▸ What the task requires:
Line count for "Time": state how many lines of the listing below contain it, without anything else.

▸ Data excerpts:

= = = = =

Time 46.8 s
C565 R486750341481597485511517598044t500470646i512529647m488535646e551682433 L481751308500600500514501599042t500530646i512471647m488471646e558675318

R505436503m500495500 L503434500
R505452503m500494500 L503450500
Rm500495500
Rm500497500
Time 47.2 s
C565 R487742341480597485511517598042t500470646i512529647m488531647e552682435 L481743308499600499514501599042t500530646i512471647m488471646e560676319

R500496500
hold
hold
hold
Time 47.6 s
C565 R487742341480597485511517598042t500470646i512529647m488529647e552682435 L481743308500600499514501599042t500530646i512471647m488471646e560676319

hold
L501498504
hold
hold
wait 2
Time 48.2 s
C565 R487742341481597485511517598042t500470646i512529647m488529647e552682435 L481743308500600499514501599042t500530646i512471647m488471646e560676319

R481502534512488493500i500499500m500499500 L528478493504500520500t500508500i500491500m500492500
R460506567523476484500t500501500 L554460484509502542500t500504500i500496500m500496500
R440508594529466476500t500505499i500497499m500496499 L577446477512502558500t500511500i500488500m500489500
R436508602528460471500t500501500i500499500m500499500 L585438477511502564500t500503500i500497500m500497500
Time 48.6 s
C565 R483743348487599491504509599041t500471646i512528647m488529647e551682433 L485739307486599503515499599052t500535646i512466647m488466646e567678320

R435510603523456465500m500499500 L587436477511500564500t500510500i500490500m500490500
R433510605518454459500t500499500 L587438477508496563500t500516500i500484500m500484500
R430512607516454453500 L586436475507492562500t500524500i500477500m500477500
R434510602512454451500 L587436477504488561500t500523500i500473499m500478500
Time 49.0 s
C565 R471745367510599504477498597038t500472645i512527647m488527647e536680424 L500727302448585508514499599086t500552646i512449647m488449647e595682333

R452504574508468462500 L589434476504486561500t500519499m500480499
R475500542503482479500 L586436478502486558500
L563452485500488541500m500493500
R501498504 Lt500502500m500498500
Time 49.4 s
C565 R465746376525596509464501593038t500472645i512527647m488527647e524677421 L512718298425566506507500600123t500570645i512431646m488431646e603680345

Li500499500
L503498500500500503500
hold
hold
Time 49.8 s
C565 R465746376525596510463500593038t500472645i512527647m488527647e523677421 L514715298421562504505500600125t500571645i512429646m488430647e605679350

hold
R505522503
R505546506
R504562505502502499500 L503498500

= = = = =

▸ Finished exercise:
8